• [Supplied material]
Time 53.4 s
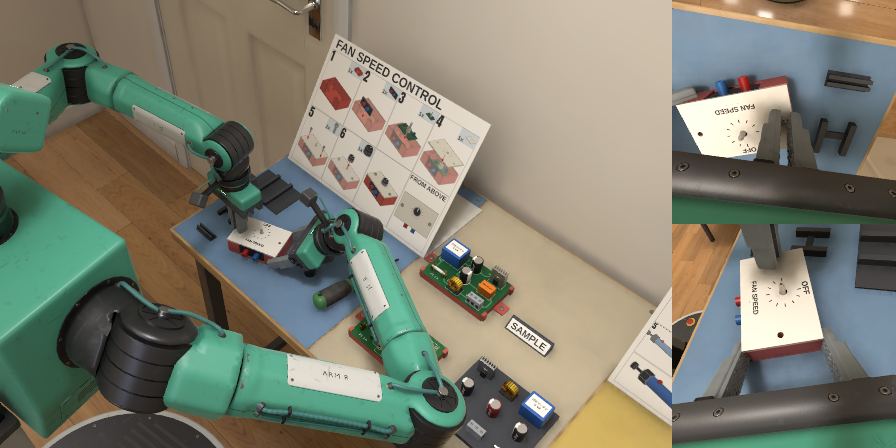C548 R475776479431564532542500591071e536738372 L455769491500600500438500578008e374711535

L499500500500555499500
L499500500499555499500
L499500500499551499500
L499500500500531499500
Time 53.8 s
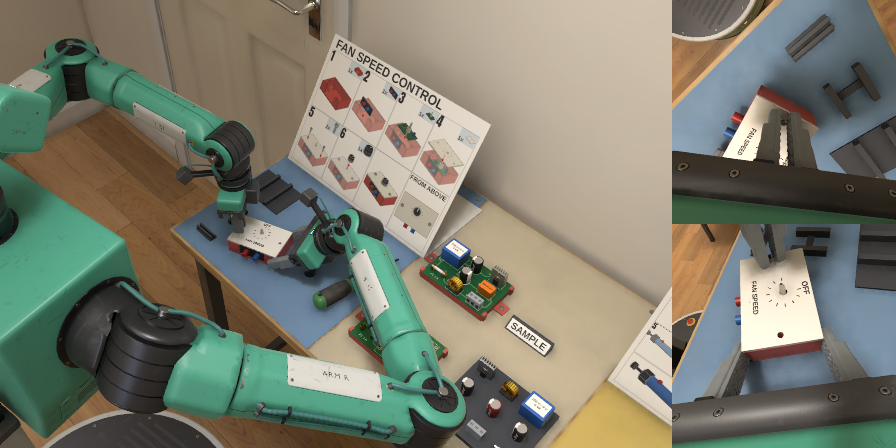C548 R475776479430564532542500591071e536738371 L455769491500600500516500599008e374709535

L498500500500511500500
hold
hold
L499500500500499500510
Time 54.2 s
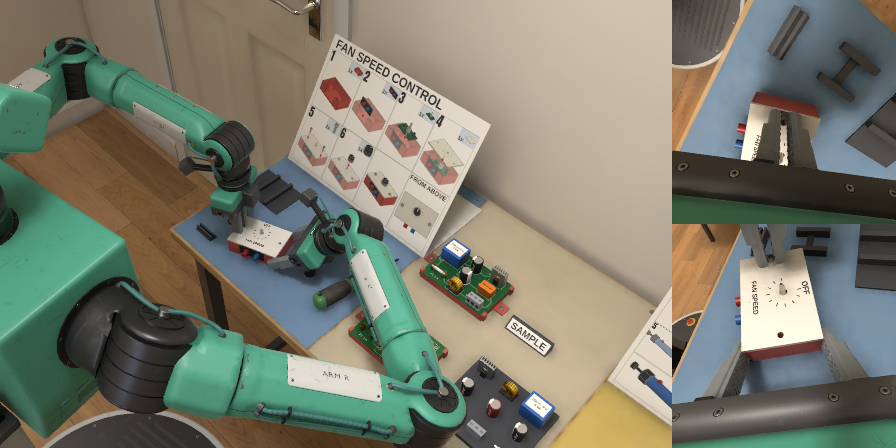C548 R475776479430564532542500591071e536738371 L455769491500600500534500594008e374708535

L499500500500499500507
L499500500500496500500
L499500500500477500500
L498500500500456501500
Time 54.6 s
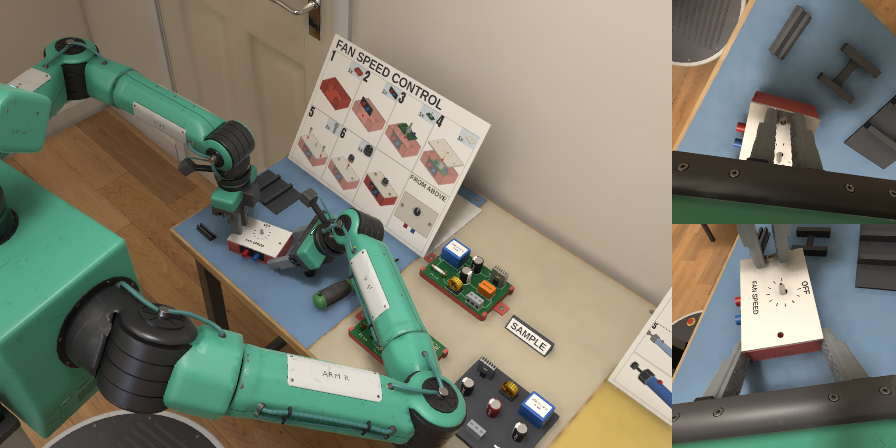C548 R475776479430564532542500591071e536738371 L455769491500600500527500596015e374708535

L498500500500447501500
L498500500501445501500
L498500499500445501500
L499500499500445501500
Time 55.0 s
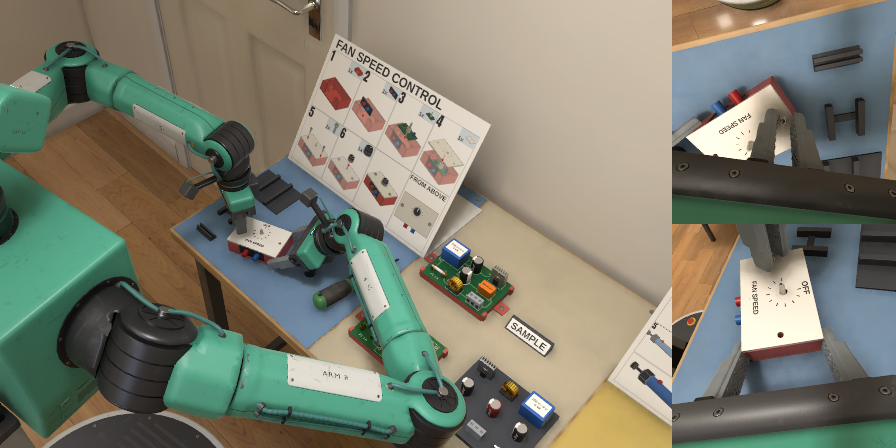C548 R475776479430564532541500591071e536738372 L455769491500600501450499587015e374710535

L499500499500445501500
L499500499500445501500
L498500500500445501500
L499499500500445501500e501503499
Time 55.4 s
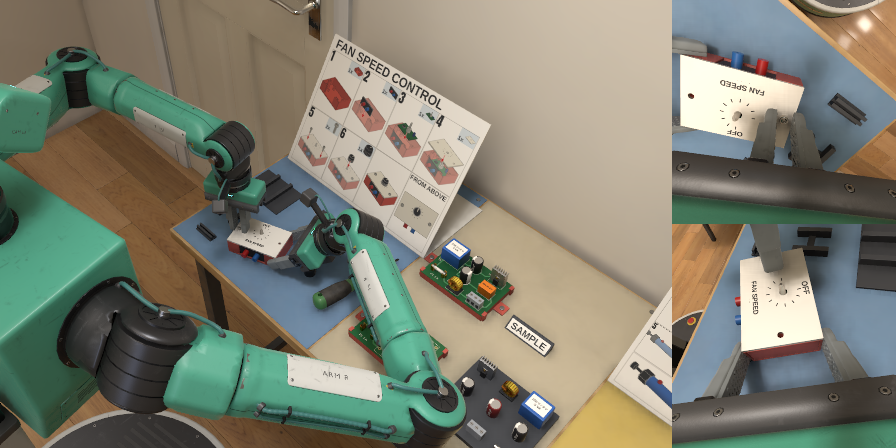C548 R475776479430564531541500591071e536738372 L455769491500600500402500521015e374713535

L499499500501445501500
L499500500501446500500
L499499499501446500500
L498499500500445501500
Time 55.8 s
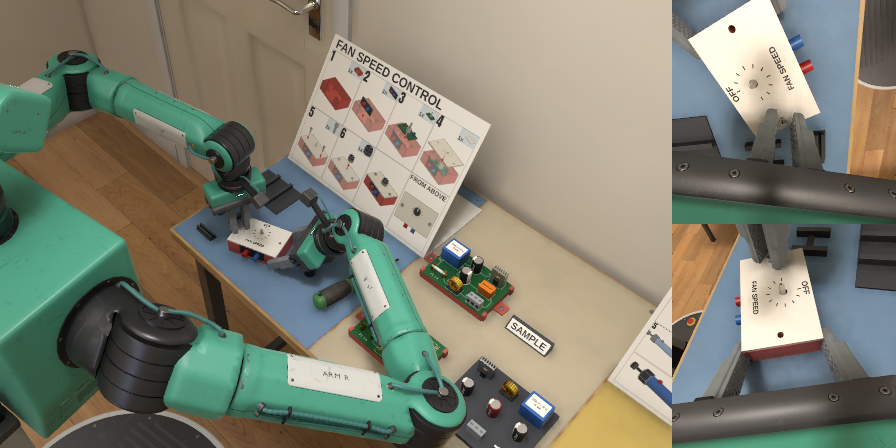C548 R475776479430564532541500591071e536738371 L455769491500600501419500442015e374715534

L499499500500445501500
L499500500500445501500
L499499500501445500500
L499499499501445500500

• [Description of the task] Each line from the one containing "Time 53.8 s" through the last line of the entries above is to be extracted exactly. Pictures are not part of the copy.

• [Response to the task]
Time 53.8 s
C548 R475776479430564532542500591071e536738371 L455769491500600500516500599008e374709535

L498500500500511500500
hold
hold
L499500500500499500510
Time 54.2 s
C548 R475776479430564532542500591071e536738371 L455769491500600500534500594008e374708535

L499500500500499500507
L499500500500496500500
L499500500500477500500
L498500500500456501500
Time 54.6 s
C548 R475776479430564532542500591071e536738371 L455769491500600500527500596015e374708535

L498500500500447501500
L498500500501445501500
L498500499500445501500
L499500499500445501500
Time 55.0 s
C548 R475776479430564532541500591071e536738372 L455769491500600501450499587015e374710535

L499500499500445501500
L499500499500445501500
L498500500500445501500
L499499500500445501500e501503499
Time 55.4 s
C548 R475776479430564531541500591071e536738372 L455769491500600500402500521015e374713535

L499499500501445501500
L499500500501446500500
L499499499501446500500
L498499500500445501500
Time 55.8 s
C548 R475776479430564532541500591071e536738371 L455769491500600501419500442015e374715534

L499499500500445501500
L499500500500445501500
L499499500501445500500
L499499499501445500500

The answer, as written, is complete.